Zoning and Architecture
Zoning laws even decided how buildings would look. The most fascinating evidence of this is in New York City. According to CityLab, and according to Columbia University’s Andrew Dolkart,
“…the law worked by regulating building shape rather than height. He [Andrew Dolkart] writes: The idea was that that light and air would reach the sidewalk; light and air were a major issue. So the law stated that you could build right up to the lot line on your building and you could rise up to a certain height and then once you reached that height, you had to step back, you had to set the bulk of the building back.”
Zoning and Segregation
By influencing architecture design, zoning also influenced science and engineering. With that precedence, it’s no wonder that zoning laws inserted themselves into the social engineering of American society, specifically as they applied to race. Ultimately, if zoning laws can determine where and how real estate is built, a landslide of follow-on effects can occur. For example, if low-income apartment housing can only be built in a certain ward or city district, or not built at all in a certain town or village, it is possible to exclude an entire cross-section of the population. It becomes a tool for social engineering, potentially used for segregation of population along socio-economic lines. In the decades following the Great Migration, African Americans found that the federal government was actively legislating and supporting segregation. Via housing initiatives such as the Home Loan Corporation, the New Deal, and the Federal Housing Authority, the segregation and outright denial of home ownership to African Americans was sponsored. As ProPublic notes,
“Around this time the federal government began promoting the racial division of Northern cities, primarily through New Deal loan programs. The Home Owners’ Loan Corporation, created in 1933, introduced the practice of redlining, marking in red ink swaths of cities in which it would not lend. It rated white neighborhoods as the least risky and black neighborhoods as the most. It would not lend to a black person seeking to buy in a white neighborhood, or vice versa. When the Federal Housing Administration opened its doors a year later, it adopted the same practices. As a result, 98 percent of the loans the FHA insured between 1934 and 1962 went to white borrowers. The policies encouraged white flight as even neighborhoods with small numbers of African Americans were rated as “hazardous.” White residents who didn’t mind black neighbors found their home values decreasing as the government refused to insure mortgages for new buyers.

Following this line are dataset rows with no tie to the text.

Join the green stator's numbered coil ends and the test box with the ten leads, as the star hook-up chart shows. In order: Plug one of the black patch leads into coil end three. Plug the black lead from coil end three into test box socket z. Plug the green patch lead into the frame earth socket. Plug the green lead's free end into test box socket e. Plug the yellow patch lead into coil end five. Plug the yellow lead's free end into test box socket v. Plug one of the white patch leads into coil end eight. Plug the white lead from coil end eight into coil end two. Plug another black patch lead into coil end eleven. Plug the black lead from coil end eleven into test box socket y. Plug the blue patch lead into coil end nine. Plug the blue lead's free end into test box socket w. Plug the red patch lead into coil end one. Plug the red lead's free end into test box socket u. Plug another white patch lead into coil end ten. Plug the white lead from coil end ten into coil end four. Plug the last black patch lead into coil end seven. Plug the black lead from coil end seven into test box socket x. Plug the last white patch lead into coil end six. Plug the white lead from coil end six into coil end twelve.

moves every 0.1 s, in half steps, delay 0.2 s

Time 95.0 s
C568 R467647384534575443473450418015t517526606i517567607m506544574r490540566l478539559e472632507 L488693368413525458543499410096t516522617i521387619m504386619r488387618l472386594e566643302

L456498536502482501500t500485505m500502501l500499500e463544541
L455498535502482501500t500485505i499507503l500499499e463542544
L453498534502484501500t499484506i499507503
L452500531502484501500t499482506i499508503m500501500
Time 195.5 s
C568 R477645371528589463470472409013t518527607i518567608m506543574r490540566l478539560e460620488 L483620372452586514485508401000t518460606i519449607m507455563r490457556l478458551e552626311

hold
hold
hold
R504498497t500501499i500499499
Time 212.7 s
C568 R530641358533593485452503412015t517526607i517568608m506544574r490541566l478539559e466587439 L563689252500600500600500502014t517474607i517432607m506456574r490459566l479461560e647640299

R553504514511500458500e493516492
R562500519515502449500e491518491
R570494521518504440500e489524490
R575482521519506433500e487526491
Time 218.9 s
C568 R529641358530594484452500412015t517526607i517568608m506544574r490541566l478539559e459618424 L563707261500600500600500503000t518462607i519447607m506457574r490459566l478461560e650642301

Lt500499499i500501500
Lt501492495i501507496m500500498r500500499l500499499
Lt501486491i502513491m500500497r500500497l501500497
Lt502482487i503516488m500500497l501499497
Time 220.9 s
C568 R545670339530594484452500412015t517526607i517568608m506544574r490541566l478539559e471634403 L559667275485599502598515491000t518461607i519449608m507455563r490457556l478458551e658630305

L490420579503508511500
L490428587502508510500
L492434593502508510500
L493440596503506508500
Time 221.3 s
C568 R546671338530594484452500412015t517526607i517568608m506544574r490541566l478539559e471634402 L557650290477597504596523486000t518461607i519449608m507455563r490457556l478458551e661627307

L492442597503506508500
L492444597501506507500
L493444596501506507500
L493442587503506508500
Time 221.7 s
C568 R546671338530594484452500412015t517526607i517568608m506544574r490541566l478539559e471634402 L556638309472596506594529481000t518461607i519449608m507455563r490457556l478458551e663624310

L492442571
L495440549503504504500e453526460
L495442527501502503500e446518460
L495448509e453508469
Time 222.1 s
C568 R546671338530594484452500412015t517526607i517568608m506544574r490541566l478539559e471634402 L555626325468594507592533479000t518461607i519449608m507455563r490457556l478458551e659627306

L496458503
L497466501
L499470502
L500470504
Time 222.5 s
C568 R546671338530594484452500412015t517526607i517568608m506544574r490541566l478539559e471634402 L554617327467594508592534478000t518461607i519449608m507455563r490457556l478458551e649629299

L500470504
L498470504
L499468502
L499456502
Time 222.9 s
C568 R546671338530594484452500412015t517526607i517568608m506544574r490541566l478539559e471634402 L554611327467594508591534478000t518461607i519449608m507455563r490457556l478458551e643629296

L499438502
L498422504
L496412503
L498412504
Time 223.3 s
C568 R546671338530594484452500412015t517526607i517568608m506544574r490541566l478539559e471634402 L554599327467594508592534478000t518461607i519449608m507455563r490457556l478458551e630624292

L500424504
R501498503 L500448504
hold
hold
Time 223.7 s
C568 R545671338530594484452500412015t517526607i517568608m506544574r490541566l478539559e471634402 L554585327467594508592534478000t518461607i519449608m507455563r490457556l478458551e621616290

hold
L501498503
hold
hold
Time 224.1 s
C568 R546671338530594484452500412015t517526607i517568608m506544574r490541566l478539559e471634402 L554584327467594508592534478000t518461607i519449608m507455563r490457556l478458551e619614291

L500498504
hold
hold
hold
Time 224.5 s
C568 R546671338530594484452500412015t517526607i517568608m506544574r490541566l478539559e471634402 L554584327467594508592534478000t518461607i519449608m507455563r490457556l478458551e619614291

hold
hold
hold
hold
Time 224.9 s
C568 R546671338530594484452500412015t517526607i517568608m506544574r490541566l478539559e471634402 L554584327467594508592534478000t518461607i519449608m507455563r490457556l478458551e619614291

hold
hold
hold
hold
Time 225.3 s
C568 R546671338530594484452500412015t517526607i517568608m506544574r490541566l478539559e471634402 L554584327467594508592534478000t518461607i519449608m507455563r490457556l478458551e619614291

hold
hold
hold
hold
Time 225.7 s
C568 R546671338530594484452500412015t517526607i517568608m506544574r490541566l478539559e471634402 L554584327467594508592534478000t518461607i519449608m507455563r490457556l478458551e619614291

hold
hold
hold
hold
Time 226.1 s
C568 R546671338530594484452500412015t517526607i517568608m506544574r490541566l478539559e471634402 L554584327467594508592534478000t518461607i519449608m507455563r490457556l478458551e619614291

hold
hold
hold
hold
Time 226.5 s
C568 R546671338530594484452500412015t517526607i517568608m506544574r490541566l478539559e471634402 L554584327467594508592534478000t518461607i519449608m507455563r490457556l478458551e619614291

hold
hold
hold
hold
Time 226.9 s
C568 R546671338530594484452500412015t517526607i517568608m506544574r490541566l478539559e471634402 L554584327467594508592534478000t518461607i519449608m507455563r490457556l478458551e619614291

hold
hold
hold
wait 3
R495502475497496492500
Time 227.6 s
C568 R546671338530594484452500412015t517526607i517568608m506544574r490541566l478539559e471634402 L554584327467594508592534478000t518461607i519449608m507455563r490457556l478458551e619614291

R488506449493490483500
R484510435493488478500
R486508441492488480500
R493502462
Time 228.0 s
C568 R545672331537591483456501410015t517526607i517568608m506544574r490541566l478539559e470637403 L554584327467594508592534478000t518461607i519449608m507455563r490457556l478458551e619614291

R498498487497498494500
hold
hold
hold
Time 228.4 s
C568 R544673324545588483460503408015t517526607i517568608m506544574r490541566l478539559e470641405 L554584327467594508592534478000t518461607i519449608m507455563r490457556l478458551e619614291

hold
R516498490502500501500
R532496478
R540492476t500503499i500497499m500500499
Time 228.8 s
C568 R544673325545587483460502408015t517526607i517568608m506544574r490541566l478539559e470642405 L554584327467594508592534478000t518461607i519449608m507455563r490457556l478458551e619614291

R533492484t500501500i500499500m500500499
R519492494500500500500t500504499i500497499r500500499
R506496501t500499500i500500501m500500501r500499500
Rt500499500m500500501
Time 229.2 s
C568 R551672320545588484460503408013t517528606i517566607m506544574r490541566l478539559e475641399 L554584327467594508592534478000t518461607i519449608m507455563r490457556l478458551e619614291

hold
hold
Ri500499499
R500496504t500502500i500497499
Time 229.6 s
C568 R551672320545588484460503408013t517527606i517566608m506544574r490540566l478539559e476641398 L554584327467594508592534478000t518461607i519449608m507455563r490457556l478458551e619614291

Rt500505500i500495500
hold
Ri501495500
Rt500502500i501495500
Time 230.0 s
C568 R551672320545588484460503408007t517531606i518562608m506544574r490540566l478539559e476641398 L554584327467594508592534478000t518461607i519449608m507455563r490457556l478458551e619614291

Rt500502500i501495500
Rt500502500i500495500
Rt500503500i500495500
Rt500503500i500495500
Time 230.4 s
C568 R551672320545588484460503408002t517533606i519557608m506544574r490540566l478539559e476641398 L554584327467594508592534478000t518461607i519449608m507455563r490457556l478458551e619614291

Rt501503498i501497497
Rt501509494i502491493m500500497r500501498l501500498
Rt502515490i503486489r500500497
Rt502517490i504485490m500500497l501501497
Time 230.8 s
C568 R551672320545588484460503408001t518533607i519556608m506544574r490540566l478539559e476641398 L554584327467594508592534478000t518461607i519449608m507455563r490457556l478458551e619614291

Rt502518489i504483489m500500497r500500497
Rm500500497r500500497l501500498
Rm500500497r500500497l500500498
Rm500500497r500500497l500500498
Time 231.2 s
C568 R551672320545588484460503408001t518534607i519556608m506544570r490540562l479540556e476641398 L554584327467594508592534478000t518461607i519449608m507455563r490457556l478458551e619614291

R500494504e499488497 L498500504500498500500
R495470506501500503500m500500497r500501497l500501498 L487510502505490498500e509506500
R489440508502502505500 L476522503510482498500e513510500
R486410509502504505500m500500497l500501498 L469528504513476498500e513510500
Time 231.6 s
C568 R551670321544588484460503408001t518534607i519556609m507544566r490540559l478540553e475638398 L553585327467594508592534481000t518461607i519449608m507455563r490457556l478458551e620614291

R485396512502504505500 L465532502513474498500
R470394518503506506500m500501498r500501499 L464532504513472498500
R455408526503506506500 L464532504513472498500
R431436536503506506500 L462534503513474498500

A 1938 manual for the FHA encouraged officials to avoid mixing “inharmonious racial or nationality groups” and “the occupancy of properties except by the race for which they are intended.” With the end of World War II, a grateful nation made available vast amounts of credit to returning soldiers, who could borrow money through the GI Bill to buy their dream homes in the suburbs. But banks often refused to approve loans for black soldiers attempting to use the GI Bill to buy homes. The Veterans Administration and the FHA officially supported racial covenants banning African Americans in new suburban developments until 1950, refusing to underwrite loans that would bring “incompatible” racial groups into newly created white areas.”
The underlying reasoning for all this was racism of course, but the effect it had was to give African Americans very few options for housing. And with that, came the birth and maturation of public housing, a story Ben Austen tells so wonderfully in his book, High Risers. With public housing, segregation in America’s cities was further solidified.